Best Cities To Live Based On Your Political Views

by Alexander J. Gonzalez

Learn which cities are more liberal friendly or more conservative friendly…

I stumbled across an article by that was quite interesting. In the article, it discusses the top cities to live in whether you are liberal or conservative. They ranked these cities using ideology score, median income, unemployment rate, cost of living, upward mobility, and population growth rate. Most of this data is taken directly from the U.S. Census Bureau.

For those of you wondering, ideology score is a scale invented by the American Ideology Project that helps determine how liberal or conservative a city is, ideologically speaking. The scale starts in the middle a zero. The more conservative a city is, the higher the number is. The more liberal a city is, the lower the number goes. Cities that lean conservative will always be positive numbers, while cities that lean liberal will always be negative numbers.

The article by shows why these are the top cities for each ideology. However, I want to take a slightly different approach and compare the two sides with each other. Putting ideology aside, I want to see which cities would be best to live in economically speaking.

The data of the top liberal and conservative cities will be shown below for a side by side comparison. The data will also be posted individually at the end of the article for easier viewing. Keep in mind, this data is from 2016. I chose to use data before the COVID-19 pandemic, as the pandemic is responsible for changing these numbers drastically.

Side By Side Charts

At first glance, one can conclude that the median income of liberal cities is higher than conservative cities. And this is true: the average median income of the top ten liberal cities is $32,000 and the average median income of the top ten conservative cities is $28,000. However, we do have to keep in mind that most of the liberal cities have a higher minimum wage, while most of the conservative cities have a much lower minimum wage.

When the minimum wage is higher in a state or city, the cost of living will naturally rise as well, due to inflation. In laymen’s terms, if everyone is making more money, that also means everyone has to spend more money. Essentially, you wouldn’t actually be making more money if the minimum wage was raised. There’s a lot of other factors that can have an affect of the local economy, but generally speaking, that’s how it ends up working out.

The data provided also shows the cost of living in each city, which makes this a whole lot easier to compare. The average cost of living in the top ten liberal cities is 107, while the average in the top ten conservative cities is 91. When you do the math, the average person living in a conservative city would actually be considered more wealthy than the average person living in a liberal city.

For example, the average person living in in Midland, TX would have a lower salary than the average person living in Seattle, WA. However, the average person in Seattle has a much higher cost of living, while the average person in Midland has a much lower cost of living. After paying for bills and other necessities, average person in Midland, TX will end up having more money in their pockets than the average person in Seattle, WA.

When it comes to unemployment, the top ten liberal cities have an average unemployment rate of 7.03, while the top ten conservative cities have an average unemployment rate of 6.57. This isn’t a huge difference, but it is still something to take note of. Having more job opportunities is a great way to help lower unemployment. So what might be going on in these cities that affects the number of jobs available.

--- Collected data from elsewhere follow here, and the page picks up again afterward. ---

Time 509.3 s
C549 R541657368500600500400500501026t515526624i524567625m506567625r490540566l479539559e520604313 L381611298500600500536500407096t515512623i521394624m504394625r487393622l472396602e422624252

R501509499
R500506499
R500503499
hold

Corporate tax rates have a big impact on job opportunities. It is noticed that states or cities with a higher corporate tax also have less job opportunities. States or cities with a lower corporate tax rate will often have more job opportunities. Why is this? If a business has to pay more taxes, that means there’s less money to put towards employee wages, resulting in employees getting laid off and companies not wanting to hire more workers.

Liberal cities tend to have higher corporate tax rates, and higher taxes in general. This would be part of the reason why their unemployment rates are so high. Conservative cities tend to be the opposite, having lower corporate tax rates and lower unemployment in cities like Midland and Amarillo. Yet, there are still some conservative cities with a higher unemployment rate.

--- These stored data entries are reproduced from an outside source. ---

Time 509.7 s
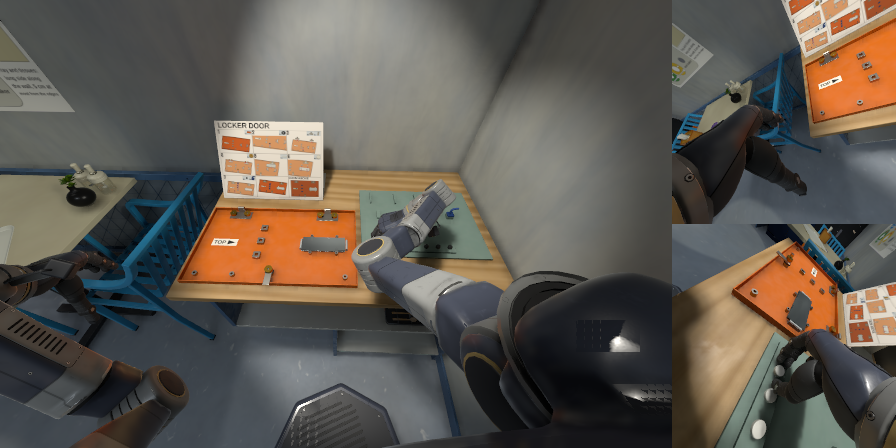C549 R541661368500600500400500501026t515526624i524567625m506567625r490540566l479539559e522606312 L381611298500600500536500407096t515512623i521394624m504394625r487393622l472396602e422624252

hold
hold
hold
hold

The conservative cities with higher unemployment than the rest (such as Springfield, IL or Lawton, OK) are also partially because of a lack of job opportunity. However, this lack of opportunity more than likely isn’t because of a high corporate tax. Notably, these cities are very “small town” with a much lower population. Big corporations, who are willing to hire hundreds of new employees, don’t have as much interest setting up shop in small town cities if there isn’t a big enough market.

These mentioned small towns also have a higher young people population as opposed to a city such a Sioux Falls, SD, which has a more older population. Cities with more young people means more people either looking for jobs, or working jobs with a high turnover rate. Citied with a more older population means more people are either retired or have a steady, long term job.

There are many factors that go into deciding what kind of city you want to live in. If economic stability is very important for you, make sure you study which cities have a healthy medium between wages and cost of living. Check to see if there are more or less job opportunities available, as that will give you insight on job stability.